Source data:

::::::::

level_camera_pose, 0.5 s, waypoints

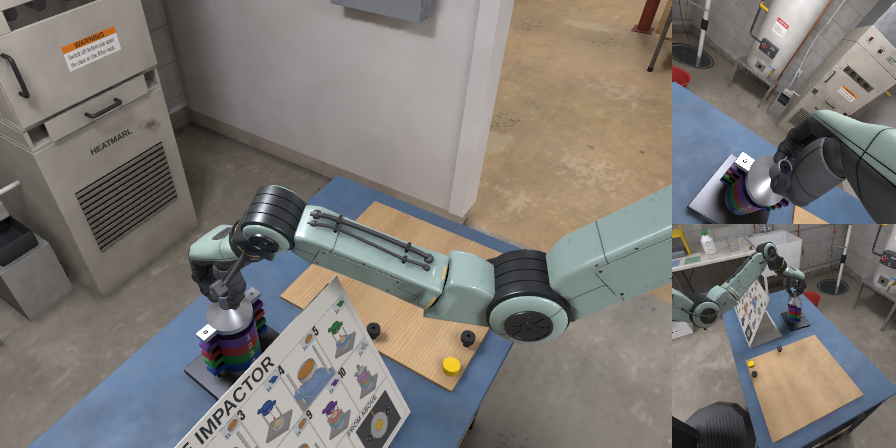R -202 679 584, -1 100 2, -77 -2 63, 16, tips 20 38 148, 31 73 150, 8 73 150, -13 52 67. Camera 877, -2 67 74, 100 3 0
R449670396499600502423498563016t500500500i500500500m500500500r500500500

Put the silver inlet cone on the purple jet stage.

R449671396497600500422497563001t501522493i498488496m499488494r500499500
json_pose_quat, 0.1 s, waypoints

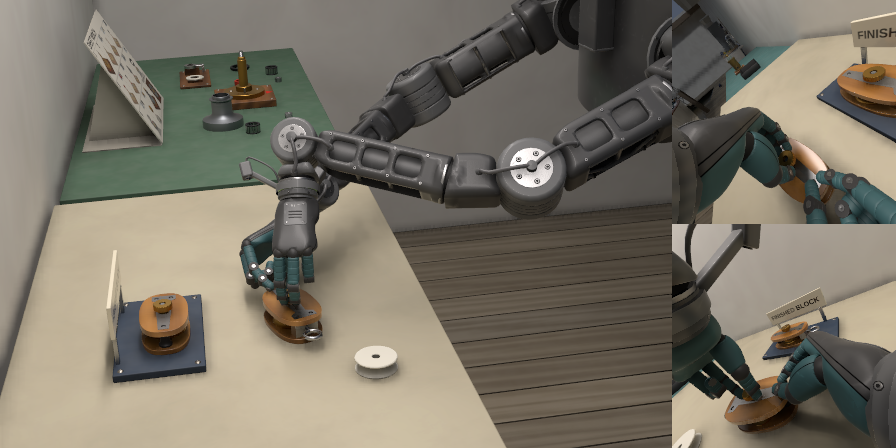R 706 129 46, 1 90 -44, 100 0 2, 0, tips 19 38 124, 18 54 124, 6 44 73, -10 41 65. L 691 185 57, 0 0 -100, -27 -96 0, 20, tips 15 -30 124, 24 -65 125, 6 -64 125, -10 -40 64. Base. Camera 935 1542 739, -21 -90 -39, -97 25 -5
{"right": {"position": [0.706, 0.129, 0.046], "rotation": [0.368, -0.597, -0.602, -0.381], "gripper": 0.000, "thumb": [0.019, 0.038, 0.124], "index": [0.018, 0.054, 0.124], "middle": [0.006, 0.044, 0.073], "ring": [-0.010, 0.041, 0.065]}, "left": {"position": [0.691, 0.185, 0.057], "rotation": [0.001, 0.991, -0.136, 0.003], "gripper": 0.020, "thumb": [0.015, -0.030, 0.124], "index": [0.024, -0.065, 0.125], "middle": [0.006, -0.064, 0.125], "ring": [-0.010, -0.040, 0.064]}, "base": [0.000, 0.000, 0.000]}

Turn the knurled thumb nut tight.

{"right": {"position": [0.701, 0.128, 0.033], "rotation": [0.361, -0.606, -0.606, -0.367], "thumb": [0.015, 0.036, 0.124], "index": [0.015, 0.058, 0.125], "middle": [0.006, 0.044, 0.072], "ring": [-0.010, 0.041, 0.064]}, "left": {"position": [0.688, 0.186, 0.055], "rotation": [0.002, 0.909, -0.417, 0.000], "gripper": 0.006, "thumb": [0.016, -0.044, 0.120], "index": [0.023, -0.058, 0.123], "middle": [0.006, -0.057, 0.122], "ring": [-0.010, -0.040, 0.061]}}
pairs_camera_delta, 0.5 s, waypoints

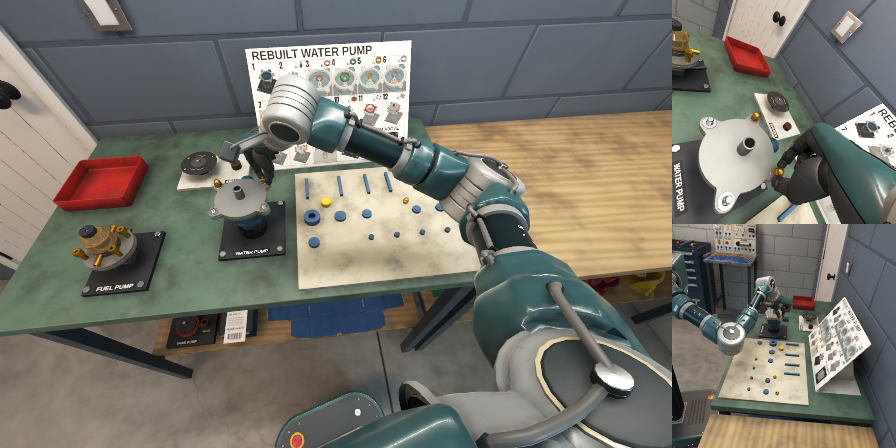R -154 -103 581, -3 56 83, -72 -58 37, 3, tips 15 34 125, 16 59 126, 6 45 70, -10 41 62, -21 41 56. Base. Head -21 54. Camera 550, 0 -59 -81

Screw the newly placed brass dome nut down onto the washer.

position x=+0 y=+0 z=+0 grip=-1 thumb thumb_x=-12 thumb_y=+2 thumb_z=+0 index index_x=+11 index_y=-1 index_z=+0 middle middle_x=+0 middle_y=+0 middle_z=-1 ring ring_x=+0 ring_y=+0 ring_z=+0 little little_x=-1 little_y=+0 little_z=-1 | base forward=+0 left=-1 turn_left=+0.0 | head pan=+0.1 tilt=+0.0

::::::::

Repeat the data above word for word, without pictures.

level_camera_pose, 0.5 s, waypoints

R -202 679 584, -1 100 2, -77 -2 63, 16, tips 20 38 148, 31 73 150, 8 73 150, -13 52 67. Camera 877, -2 67 74, 100 3 0
R449670396499600502423498563016t500500500i500500500m500500500r500500500

Put the silver inlet cone on the purple jet stage.

R449671396497600500422497563001t501522493i498488496m499488494r500499500
json_pose_quat, 0.1 s, waypoints

R 706 129 46, 1 90 -44, 100 0 2, 0, tips 19 38 124, 18 54 124, 6 44 73, -10 41 65. L 691 185 57, 0 0 -100, -27 -96 0, 20, tips 15 -30 124, 24 -65 125, 6 -64 125, -10 -40 64. Base. Camera 935 1542 739, -21 -90 -39, -97 25 -5
{"right": {"position": [0.706, 0.129, 0.046], "rotation": [0.368, -0.597, -0.602, -0.381], "gripper": 0.000, "thumb": [0.019, 0.038, 0.124], "index": [0.018, 0.054, 0.124], "middle": [0.006, 0.044, 0.073], "ring": [-0.010, 0.041, 0.065]}, "left": {"position": [0.691, 0.185, 0.057], "rotation": [0.001, 0.991, -0.136, 0.003], "gripper": 0.020, "thumb": [0.015, -0.030, 0.124], "index": [0.024, -0.065, 0.125], "middle": [0.006, -0.064, 0.125], "ring": [-0.010, -0.040, 0.064]}, "base": [0.000, 0.000, 0.000]}

Turn the knurled thumb nut tight.

{"right": {"position": [0.701, 0.128, 0.033], "rotation": [0.361, -0.606, -0.606, -0.367], "thumb": [0.015, 0.036, 0.124], "index": [0.015, 0.058, 0.125], "middle": [0.006, 0.044, 0.072], "ring": [-0.010, 0.041, 0.064]}, "left": {"position": [0.688, 0.186, 0.055], "rotation": [0.002, 0.909, -0.417, 0.000], "gripper": 0.006, "thumb": [0.016, -0.044, 0.120], "index": [0.023, -0.058, 0.123], "middle": [0.006, -0.057, 0.122], "ring": [-0.010, -0.040, 0.061]}}
pairs_camera_delta, 0.5 s, waypoints

R -154 -103 581, -3 56 83, -72 -58 37, 3, tips 15 34 125, 16 59 126, 6 45 70, -10 41 62, -21 41 56. Base. Head -21 54. Camera 550, 0 -59 -81

Screw the newly placed brass dome nut down onto the washer.

position x=+0 y=+0 z=+0 grip=-1 thumb thumb_x=-12 thumb_y=+2 thumb_z=+0 index index_x=+11 index_y=-1 index_z=+0 middle middle_x=+0 middle_y=+0 middle_z=-1 ring ring_x=+0 ring_y=+0 ring_z=+0 little little_x=-1 little_y=+0 little_z=-1 | base forward=+0 left=-1 turn_left=+0.0 | head pan=+0.1 tilt=+0.0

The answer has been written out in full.